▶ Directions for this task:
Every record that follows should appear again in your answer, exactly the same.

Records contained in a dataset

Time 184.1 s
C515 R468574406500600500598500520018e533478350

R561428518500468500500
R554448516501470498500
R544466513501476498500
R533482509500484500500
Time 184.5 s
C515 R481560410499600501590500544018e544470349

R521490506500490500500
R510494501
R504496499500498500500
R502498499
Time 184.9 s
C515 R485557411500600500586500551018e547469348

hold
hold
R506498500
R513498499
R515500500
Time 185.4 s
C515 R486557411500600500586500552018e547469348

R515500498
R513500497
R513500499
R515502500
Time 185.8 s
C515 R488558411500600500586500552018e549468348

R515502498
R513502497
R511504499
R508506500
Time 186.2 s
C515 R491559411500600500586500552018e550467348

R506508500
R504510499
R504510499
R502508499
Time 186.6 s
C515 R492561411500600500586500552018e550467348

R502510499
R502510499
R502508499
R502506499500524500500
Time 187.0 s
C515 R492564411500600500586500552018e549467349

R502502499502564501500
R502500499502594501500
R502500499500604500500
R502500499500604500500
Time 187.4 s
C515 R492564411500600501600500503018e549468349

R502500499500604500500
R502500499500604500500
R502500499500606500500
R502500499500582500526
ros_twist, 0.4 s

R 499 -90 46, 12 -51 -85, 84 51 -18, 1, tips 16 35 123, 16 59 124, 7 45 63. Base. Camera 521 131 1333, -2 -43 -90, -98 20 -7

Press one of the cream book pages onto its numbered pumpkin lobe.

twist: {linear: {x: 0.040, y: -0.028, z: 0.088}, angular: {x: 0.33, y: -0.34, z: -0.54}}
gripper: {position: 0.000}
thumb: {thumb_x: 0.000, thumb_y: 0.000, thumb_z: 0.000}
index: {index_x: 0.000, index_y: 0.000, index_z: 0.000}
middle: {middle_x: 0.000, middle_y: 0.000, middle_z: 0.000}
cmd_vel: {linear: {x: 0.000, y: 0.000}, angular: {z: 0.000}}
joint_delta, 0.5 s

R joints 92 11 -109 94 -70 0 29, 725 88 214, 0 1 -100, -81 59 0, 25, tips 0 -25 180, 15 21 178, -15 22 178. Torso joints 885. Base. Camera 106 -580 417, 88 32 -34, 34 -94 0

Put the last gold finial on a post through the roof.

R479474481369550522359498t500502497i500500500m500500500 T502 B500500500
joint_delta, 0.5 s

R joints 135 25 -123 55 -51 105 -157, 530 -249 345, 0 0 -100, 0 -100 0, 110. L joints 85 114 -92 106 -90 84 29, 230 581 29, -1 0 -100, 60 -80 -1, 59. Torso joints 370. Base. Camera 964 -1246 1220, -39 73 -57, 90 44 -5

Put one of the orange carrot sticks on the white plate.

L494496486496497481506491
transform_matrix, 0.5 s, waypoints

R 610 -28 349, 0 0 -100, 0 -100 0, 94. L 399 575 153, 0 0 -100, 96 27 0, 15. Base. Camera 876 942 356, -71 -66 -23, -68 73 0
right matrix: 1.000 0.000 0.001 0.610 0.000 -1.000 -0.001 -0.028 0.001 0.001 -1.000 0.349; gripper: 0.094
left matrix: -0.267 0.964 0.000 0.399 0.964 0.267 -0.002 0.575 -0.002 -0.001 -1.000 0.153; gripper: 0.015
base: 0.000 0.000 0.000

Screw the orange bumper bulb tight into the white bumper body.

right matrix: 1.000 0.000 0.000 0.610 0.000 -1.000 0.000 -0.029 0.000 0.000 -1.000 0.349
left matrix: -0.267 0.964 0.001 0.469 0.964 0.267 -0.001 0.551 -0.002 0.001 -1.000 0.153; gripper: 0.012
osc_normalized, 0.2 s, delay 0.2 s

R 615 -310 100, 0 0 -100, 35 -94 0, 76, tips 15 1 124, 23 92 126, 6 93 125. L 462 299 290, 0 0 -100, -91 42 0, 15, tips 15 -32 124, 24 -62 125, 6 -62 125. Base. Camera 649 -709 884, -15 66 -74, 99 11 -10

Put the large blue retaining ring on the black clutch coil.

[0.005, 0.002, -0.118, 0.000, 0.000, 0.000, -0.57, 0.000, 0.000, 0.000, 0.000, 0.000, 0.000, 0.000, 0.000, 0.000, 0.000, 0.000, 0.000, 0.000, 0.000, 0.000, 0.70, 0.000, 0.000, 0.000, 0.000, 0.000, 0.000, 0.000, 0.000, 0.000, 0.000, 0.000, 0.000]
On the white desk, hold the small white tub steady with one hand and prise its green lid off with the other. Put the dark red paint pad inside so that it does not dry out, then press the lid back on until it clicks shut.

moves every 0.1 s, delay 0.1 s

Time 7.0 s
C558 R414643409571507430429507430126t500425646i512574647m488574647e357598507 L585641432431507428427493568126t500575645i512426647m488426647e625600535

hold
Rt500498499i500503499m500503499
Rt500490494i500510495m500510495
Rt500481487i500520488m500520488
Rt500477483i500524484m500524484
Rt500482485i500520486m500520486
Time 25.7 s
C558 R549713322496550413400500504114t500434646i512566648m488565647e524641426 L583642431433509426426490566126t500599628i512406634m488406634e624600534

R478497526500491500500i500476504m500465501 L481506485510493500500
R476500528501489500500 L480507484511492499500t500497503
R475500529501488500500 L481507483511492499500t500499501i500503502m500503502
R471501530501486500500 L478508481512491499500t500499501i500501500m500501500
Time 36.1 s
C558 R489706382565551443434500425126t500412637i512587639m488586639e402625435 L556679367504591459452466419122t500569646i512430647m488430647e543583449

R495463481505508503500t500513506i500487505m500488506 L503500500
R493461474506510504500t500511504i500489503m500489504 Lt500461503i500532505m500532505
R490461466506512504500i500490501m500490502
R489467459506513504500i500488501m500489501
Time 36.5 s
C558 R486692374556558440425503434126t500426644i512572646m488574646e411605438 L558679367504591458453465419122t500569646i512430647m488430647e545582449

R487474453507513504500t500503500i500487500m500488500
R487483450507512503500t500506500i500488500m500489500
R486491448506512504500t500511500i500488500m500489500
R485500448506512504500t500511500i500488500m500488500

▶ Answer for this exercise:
Time 184.1 s
C515 R468574406500600500598500520018e533478350

R561428518500468500500
R554448516501470498500
R544466513501476498500
R533482509500484500500
Time 184.5 s
C515 R481560410499600501590500544018e544470349

R521490506500490500500
R510494501
R504496499500498500500
R502498499
Time 184.9 s
C515 R485557411500600500586500551018e547469348

hold
hold
R506498500
R513498499
R515500500
Time 185.4 s
C515 R486557411500600500586500552018e547469348

R515500498
R513500497
R513500499
R515502500
Time 185.8 s
C515 R488558411500600500586500552018e549468348

R515502498
R513502497
R511504499
R508506500
Time 186.2 s
C515 R491559411500600500586500552018e550467348

R506508500
R504510499
R504510499
R502508499
Time 186.6 s
C515 R492561411500600500586500552018e550467348

R502510499
R502510499
R502508499
R502506499500524500500
Time 187.0 s
C515 R492564411500600500586500552018e549467349

R502502499502564501500
R502500499502594501500
R502500499500604500500
R502500499500604500500
Time 187.4 s
C515 R492564411500600501600500503018e549468349

R502500499500604500500
R502500499500604500500
R502500499500606500500
R502500499500582500526
ros_twist, 0.4 s

R 499 -90 46, 12 -51 -85, 84 51 -18, 1, tips 16 35 123, 16 59 124, 7 45 63. Base. Camera 521 131 1333, -2 -43 -90, -98 20 -7

Press one of the cream book pages onto its numbered pumpkin lobe.

twist: {linear: {x: 0.040, y: -0.028, z: 0.088}, angular: {x: 0.33, y: -0.34, z: -0.54}}
gripper: {position: 0.000}
thumb: {thumb_x: 0.000, thumb_y: 0.000, thumb_z: 0.000}
index: {index_x: 0.000, index_y: 0.000, index_z: 0.000}
middle: {middle_x: 0.000, middle_y: 0.000, middle_z: 0.000}
cmd_vel: {linear: {x: 0.000, y: 0.000}, angular: {z: 0.000}}
joint_delta, 0.5 s

R joints 92 11 -109 94 -70 0 29, 725 88 214, 0 1 -100, -81 59 0, 25, tips 0 -25 180, 15 21 178, -15 22 178. Torso joints 885. Base. Camera 106 -580 417, 88 32 -34, 34 -94 0

Put the last gold finial on a post through the roof.

R479474481369550522359498t500502497i500500500m500500500 T502 B500500500
joint_delta, 0.5 s

R joints 135 25 -123 55 -51 105 -157, 530 -249 345, 0 0 -100, 0 -100 0, 110. L joints 85 114 -92 106 -90 84 29, 230 581 29, -1 0 -100, 60 -80 -1, 59. Torso joints 370. Base. Camera 964 -1246 1220, -39 73 -57, 90 44 -5

Put one of the orange carrot sticks on the white plate.

L494496486496497481506491
transform_matrix, 0.5 s, waypoints

R 610 -28 349, 0 0 -100, 0 -100 0, 94. L 399 575 153, 0 0 -100, 96 27 0, 15. Base. Camera 876 942 356, -71 -66 -23, -68 73 0
right matrix: 1.000 0.000 0.001 0.610 0.000 -1.000 -0.001 -0.028 0.001 0.001 -1.000 0.349; gripper: 0.094
left matrix: -0.267 0.964 0.000 0.399 0.964 0.267 -0.002 0.575 -0.002 -0.001 -1.000 0.153; gripper: 0.015
base: 0.000 0.000 0.000

Screw the orange bumper bulb tight into the white bumper body.

right matrix: 1.000 0.000 0.000 0.610 0.000 -1.000 0.000 -0.029 0.000 0.000 -1.000 0.349
left matrix: -0.267 0.964 0.001 0.469 0.964 0.267 -0.001 0.551 -0.002 0.001 -1.000 0.153; gripper: 0.012
osc_normalized, 0.2 s, delay 0.2 s

R 615 -310 100, 0 0 -100, 35 -94 0, 76, tips 15 1 124, 23 92 126, 6 93 125. L 462 299 290, 0 0 -100, -91 42 0, 15, tips 15 -32 124, 24 -62 125, 6 -62 125. Base. Camera 649 -709 884, -15 66 -74, 99 11 -10

Put the large blue retaining ring on the black clutch coil.

[0.005, 0.002, -0.118, 0.000, 0.000, 0.000, -0.57, 0.000, 0.000, 0.000, 0.000, 0.000, 0.000, 0.000, 0.000, 0.000, 0.000, 0.000, 0.000, 0.000, 0.000, 0.000, 0.70, 0.000, 0.000, 0.000, 0.000, 0.000, 0.000, 0.000, 0.000, 0.000, 0.000, 0.000, 0.000]
On the white desk, hold the small white tub steady with one hand and prise its green lid off with the other. Put the dark red paint pad inside so that it does not dry out, then press the lid back on until it clicks shut.

moves every 0.1 s, delay 0.1 s

Time 7.0 s
C558 R414643409571507430429507430126t500425646i512574647m488574647e357598507 L585641432431507428427493568126t500575645i512426647m488426647e625600535

hold
Rt500498499i500503499m500503499
Rt500490494i500510495m500510495
Rt500481487i500520488m500520488
Rt500477483i500524484m500524484
Rt500482485i500520486m500520486
Time 25.7 s
C558 R549713322496550413400500504114t500434646i512566648m488565647e524641426 L583642431433509426426490566126t500599628i512406634m488406634e624600534

R478497526500491500500i500476504m500465501 L481506485510493500500
R476500528501489500500 L480507484511492499500t500497503
R475500529501488500500 L481507483511492499500t500499501i500503502m500503502
R471501530501486500500 L478508481512491499500t500499501i500501500m500501500
Time 36.1 s
C558 R489706382565551443434500425126t500412637i512587639m488586639e402625435 L556679367504591459452466419122t500569646i512430647m488430647e543583449

R495463481505508503500t500513506i500487505m500488506 L503500500
R493461474506510504500t500511504i500489503m500489504 Lt500461503i500532505m500532505
R490461466506512504500i500490501m500490502
R489467459506513504500i500488501m500489501
Time 36.5 s
C558 R486692374556558440425503434126t500426644i512572646m488574646e411605438 L558679367504591458453465419122t500569646i512430647m488430647e545582449

R487474453507513504500t500503500i500487500m500488500
R487483450507512503500t500506500i500488500m500489500
R486491448506512504500t500511500i500488500m500489500
R485500448506512504500t500511500i500488500m500488500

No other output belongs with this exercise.